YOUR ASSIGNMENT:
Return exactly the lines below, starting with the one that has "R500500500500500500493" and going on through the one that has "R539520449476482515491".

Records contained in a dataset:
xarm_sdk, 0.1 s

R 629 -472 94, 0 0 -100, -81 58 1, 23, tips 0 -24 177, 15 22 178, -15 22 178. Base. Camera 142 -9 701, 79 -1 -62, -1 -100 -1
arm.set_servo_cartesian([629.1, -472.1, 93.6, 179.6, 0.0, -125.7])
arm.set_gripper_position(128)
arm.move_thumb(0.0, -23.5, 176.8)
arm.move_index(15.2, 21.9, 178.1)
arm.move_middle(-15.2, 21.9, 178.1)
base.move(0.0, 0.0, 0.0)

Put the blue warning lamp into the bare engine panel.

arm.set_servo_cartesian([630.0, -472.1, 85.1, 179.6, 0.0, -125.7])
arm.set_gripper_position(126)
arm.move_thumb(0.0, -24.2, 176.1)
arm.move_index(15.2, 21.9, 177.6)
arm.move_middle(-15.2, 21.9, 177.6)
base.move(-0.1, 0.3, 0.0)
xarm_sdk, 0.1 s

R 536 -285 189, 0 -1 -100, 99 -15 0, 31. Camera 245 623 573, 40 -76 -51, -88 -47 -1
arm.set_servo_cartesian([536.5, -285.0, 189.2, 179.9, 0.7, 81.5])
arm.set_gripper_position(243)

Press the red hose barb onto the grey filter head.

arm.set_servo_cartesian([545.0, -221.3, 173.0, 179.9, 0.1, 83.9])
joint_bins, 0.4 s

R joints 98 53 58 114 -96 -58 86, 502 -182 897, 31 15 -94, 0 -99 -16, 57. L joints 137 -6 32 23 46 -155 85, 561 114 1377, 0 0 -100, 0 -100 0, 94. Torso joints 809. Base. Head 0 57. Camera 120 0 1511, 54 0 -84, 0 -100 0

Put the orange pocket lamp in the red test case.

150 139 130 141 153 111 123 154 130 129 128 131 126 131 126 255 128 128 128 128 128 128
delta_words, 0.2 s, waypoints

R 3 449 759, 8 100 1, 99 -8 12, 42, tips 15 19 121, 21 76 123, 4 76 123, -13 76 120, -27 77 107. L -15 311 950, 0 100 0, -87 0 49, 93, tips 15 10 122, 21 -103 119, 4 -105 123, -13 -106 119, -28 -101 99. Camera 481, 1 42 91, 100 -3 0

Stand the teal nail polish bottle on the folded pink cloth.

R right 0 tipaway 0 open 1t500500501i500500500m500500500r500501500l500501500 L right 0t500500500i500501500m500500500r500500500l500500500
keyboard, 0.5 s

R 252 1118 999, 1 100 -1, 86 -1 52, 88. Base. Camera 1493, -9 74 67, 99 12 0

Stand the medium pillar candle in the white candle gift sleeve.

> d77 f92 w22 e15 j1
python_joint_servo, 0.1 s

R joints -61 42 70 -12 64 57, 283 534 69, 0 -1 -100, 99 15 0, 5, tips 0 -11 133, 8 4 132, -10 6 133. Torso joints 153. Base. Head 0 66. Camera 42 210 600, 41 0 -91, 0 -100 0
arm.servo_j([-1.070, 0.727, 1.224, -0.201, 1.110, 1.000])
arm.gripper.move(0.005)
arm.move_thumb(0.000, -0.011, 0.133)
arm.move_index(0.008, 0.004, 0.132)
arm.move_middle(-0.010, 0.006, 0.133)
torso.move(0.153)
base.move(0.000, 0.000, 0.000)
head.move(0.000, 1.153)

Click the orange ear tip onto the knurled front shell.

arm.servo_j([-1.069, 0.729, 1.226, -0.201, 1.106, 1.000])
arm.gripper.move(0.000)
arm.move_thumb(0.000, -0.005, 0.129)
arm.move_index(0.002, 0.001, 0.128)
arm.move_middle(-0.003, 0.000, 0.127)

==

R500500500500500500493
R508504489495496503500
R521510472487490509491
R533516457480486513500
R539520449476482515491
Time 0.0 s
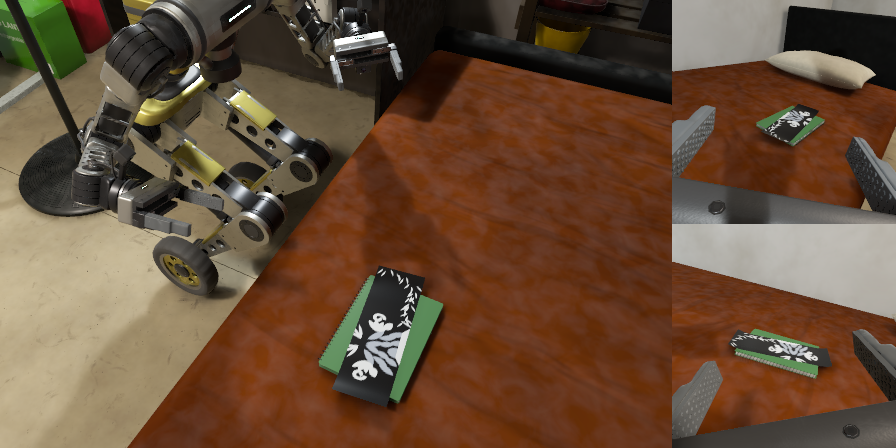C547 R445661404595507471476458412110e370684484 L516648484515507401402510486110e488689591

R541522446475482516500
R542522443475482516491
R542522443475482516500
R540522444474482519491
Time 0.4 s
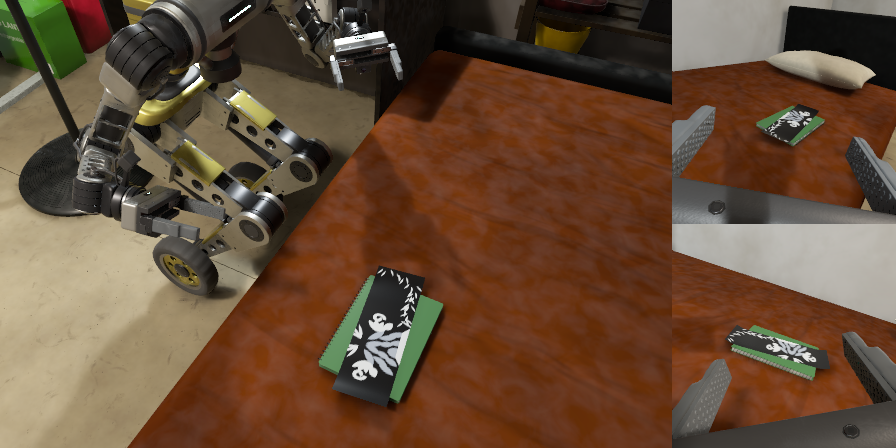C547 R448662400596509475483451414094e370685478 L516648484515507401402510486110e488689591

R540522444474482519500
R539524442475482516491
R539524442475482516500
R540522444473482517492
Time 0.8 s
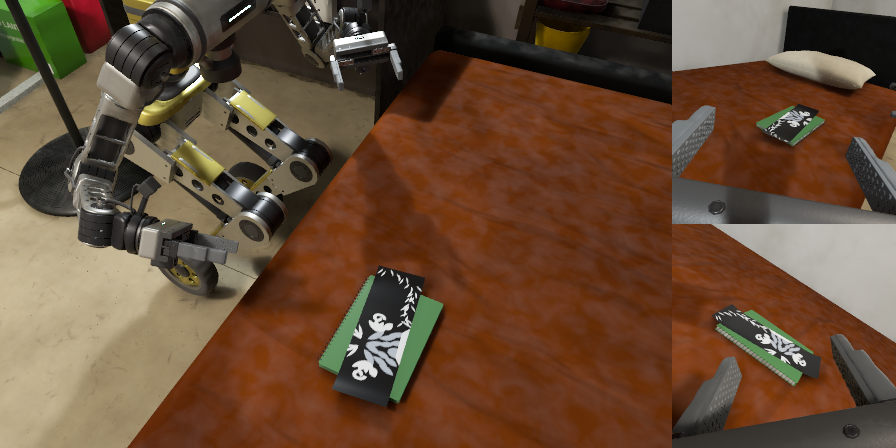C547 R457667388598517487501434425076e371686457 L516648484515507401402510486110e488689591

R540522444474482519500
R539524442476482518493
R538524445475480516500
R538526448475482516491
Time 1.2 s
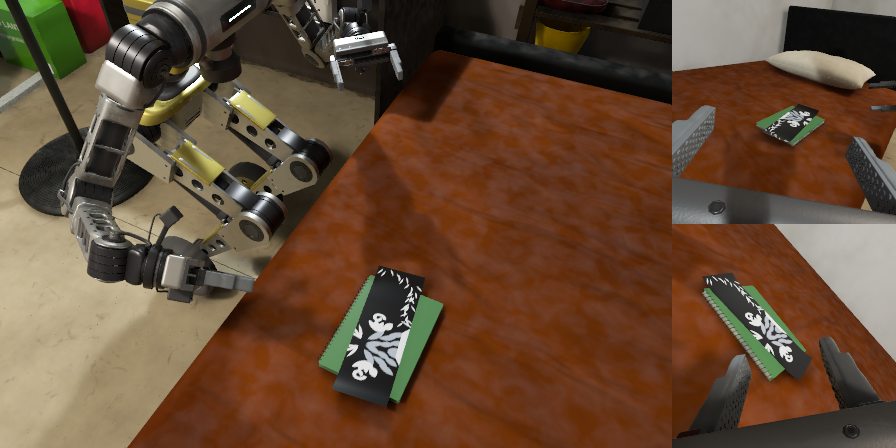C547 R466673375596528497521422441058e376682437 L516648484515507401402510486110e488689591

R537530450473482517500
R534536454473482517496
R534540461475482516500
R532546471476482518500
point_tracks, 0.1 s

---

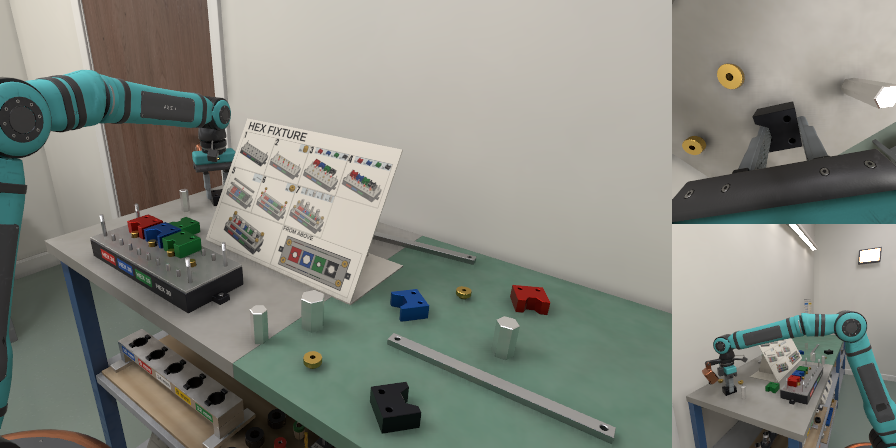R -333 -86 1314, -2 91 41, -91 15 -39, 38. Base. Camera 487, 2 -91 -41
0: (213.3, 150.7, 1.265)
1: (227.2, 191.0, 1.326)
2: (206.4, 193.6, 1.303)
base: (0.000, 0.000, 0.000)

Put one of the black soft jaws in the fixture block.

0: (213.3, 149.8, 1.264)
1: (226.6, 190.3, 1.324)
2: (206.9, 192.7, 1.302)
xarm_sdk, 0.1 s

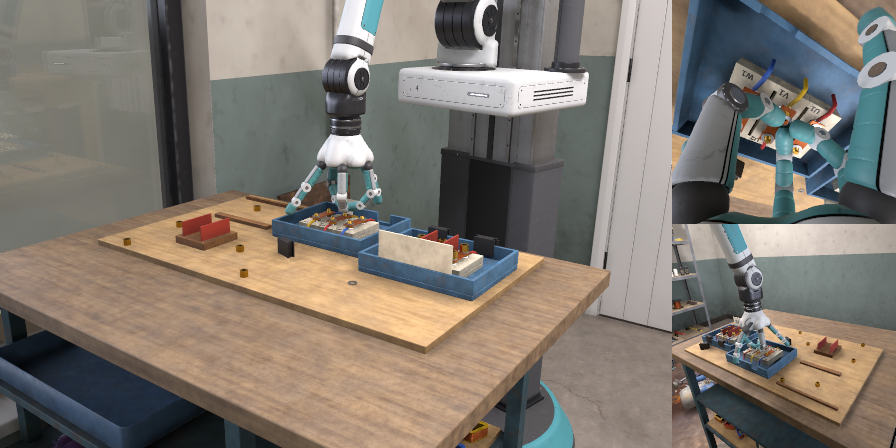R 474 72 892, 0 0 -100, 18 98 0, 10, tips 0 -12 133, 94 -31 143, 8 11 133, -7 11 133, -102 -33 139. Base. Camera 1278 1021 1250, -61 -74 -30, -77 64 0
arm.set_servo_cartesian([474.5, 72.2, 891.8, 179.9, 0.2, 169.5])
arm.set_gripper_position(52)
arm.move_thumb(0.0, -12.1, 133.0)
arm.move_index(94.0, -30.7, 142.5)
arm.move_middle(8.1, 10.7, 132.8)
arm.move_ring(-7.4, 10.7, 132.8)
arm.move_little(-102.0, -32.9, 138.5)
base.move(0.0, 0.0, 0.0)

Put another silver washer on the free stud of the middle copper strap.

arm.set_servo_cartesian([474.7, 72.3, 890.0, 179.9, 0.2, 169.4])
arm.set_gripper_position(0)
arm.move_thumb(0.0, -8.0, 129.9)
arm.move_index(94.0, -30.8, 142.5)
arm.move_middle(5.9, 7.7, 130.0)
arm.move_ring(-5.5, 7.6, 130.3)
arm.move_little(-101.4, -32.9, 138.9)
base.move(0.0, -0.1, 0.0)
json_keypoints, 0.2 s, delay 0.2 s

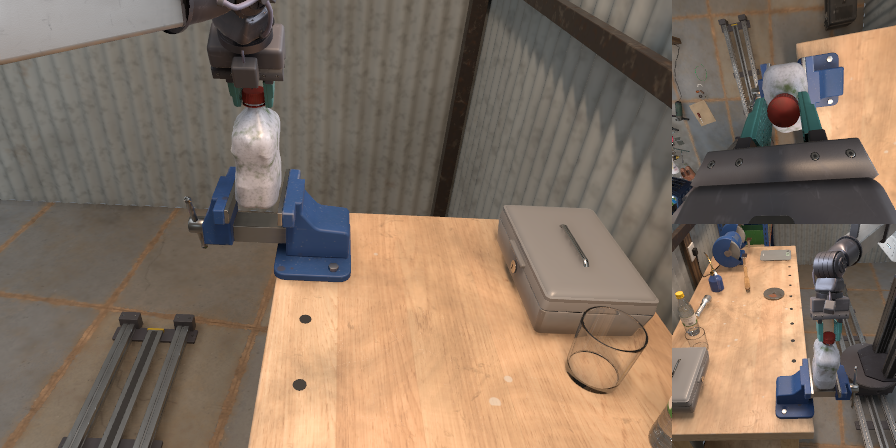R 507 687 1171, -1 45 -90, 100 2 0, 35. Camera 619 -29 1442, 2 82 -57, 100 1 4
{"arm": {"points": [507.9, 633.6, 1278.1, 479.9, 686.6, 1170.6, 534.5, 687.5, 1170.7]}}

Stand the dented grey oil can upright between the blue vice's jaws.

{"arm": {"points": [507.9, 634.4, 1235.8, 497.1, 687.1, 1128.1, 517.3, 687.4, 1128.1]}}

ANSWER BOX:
R500500500500500500493
R508504489495496503500
R521510472487490509491
R533516457480486513500
R539520449476482515491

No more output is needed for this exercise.